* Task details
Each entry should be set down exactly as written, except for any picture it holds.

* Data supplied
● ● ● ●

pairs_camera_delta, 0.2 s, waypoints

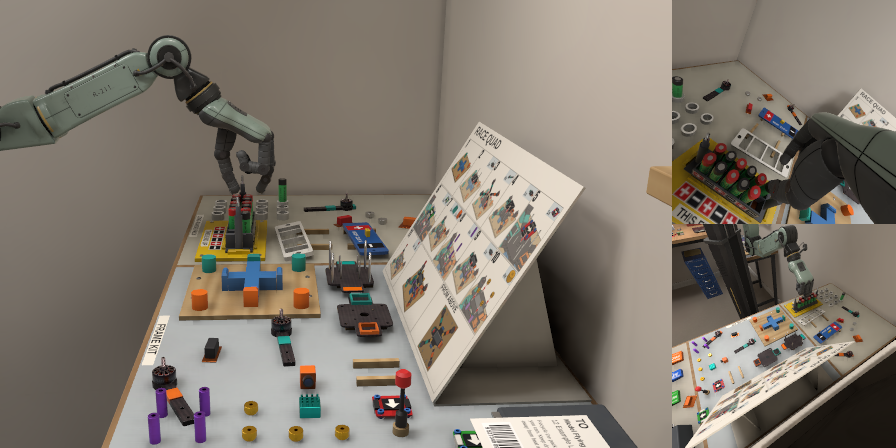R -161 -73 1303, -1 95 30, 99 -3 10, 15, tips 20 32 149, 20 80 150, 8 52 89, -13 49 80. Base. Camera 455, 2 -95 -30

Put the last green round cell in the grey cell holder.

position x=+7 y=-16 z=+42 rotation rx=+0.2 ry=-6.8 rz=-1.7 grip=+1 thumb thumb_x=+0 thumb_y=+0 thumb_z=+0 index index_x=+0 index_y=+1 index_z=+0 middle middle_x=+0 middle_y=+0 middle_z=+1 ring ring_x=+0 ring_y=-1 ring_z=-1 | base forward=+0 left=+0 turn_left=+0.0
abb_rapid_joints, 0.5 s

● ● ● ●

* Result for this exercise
pairs_camera_delta, 0.2 s, waypoints

R -161 -73 1303, -1 95 30, 99 -3 10, 15, tips 20 32 149, 20 80 150, 8 52 89, -13 49 80. Base. Camera 455, 2 -95 -30

Put the last green round cell in the grey cell holder.

position x=+7 y=-16 z=+42 rotation rx=+0.2 ry=-6.8 rz=-1.7 grip=+1 thumb thumb_x=+0 thumb_y=+0 thumb_z=+0 index index_x=+0 index_y=+1 index_z=+0 middle middle_x=+0 middle_y=+0 middle_z=+1 ring ring_x=+0 ring_y=-1 ring_z=-1 | base forward=+0 left=+0 turn_left=+0.0
abb_rapid_joints, 0.5 s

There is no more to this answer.